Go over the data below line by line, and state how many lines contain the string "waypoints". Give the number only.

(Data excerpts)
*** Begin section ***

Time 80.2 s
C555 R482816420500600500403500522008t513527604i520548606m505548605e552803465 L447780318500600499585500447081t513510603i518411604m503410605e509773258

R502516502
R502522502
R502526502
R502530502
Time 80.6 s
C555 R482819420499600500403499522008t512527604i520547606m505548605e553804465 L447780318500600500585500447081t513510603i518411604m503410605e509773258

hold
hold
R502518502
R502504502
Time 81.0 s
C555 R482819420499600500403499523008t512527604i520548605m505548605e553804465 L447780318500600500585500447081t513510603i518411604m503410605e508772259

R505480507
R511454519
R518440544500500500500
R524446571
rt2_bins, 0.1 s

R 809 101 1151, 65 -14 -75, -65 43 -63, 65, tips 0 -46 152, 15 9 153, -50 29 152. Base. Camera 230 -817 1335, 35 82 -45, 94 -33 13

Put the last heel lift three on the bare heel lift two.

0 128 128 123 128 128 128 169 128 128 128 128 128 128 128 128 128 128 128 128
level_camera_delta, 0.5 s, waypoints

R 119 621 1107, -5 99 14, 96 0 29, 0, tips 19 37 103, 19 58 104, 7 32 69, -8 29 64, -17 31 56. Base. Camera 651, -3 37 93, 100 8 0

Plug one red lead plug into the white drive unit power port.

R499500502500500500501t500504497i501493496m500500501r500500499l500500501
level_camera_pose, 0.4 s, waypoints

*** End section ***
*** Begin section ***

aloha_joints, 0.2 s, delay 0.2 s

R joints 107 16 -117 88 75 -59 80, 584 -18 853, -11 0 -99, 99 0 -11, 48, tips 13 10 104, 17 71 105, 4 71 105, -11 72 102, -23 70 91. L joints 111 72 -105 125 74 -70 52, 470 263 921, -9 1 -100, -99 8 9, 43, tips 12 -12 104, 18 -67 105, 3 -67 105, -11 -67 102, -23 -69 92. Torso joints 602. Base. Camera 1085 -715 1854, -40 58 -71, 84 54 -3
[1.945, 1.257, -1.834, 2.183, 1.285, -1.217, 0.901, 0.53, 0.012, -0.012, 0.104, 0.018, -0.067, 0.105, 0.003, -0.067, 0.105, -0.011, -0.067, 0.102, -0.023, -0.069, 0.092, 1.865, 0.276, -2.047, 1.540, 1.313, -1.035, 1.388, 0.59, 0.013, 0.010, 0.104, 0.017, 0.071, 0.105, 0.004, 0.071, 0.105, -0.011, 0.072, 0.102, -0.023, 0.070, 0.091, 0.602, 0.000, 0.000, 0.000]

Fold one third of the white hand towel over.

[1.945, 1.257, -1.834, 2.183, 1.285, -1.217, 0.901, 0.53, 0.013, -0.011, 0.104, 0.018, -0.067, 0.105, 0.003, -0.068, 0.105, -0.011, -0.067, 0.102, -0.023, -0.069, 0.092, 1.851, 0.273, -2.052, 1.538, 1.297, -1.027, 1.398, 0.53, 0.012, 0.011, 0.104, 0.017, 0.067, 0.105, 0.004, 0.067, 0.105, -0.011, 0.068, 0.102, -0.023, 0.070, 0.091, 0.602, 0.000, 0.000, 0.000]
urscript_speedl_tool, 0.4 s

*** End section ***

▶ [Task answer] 2